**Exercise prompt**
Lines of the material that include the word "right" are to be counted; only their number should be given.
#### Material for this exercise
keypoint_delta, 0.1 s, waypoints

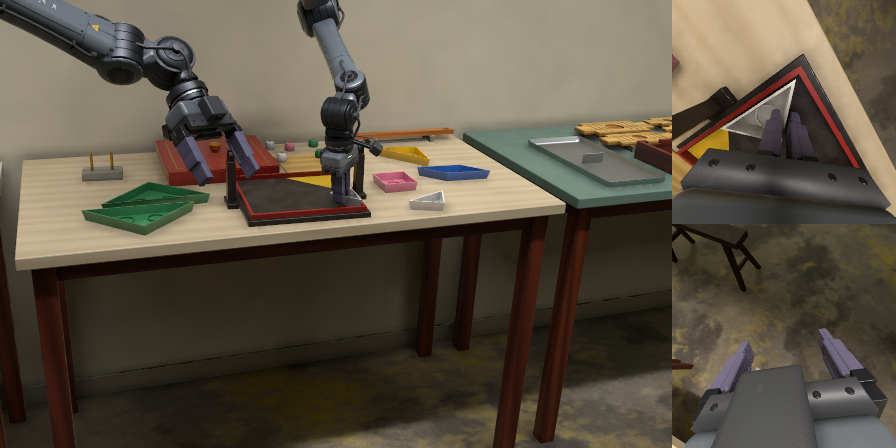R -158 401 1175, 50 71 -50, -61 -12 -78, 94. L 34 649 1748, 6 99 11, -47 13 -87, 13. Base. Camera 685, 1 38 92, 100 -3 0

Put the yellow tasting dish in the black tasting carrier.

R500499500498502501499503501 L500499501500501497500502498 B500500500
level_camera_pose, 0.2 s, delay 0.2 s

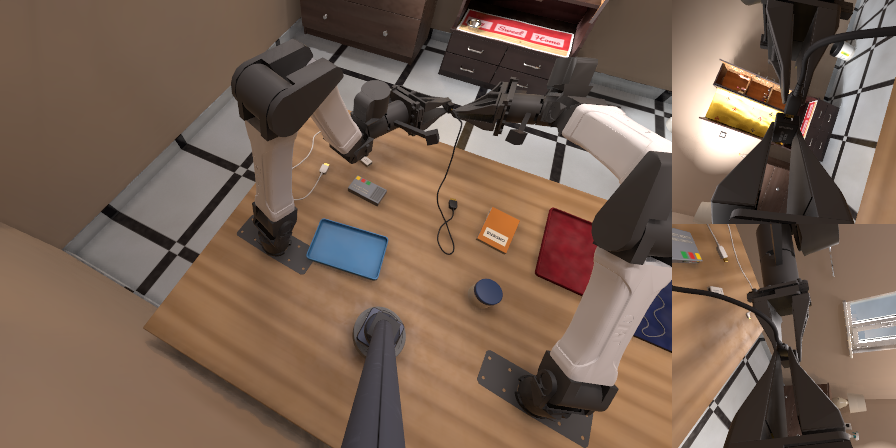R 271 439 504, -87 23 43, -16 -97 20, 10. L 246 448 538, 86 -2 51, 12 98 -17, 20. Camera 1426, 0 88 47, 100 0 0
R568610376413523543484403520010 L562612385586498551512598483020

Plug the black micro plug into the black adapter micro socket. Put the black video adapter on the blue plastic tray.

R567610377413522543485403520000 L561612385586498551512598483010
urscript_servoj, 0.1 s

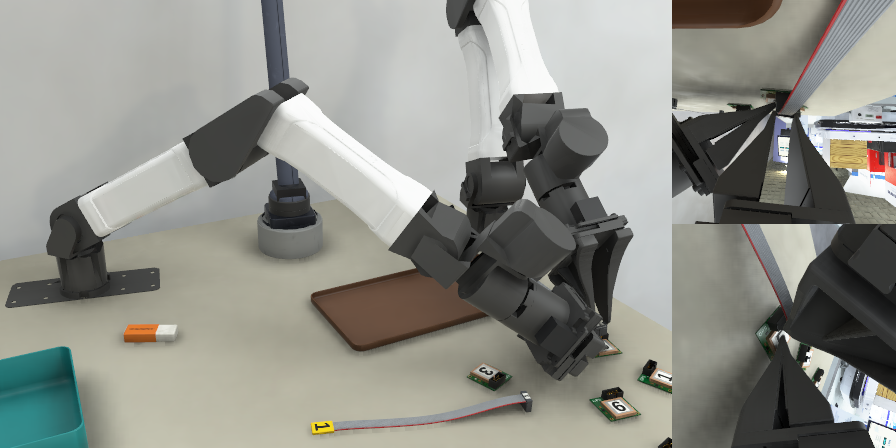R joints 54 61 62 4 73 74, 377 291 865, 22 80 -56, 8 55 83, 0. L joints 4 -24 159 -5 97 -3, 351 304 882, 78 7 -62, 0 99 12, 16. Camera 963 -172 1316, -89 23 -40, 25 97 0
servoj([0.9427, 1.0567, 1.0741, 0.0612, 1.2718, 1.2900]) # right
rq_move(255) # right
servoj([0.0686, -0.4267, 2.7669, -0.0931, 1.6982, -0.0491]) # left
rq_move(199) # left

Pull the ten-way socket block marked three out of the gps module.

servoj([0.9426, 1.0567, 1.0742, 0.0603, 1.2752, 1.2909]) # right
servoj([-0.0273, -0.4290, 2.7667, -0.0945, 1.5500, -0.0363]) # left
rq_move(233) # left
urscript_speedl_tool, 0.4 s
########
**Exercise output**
3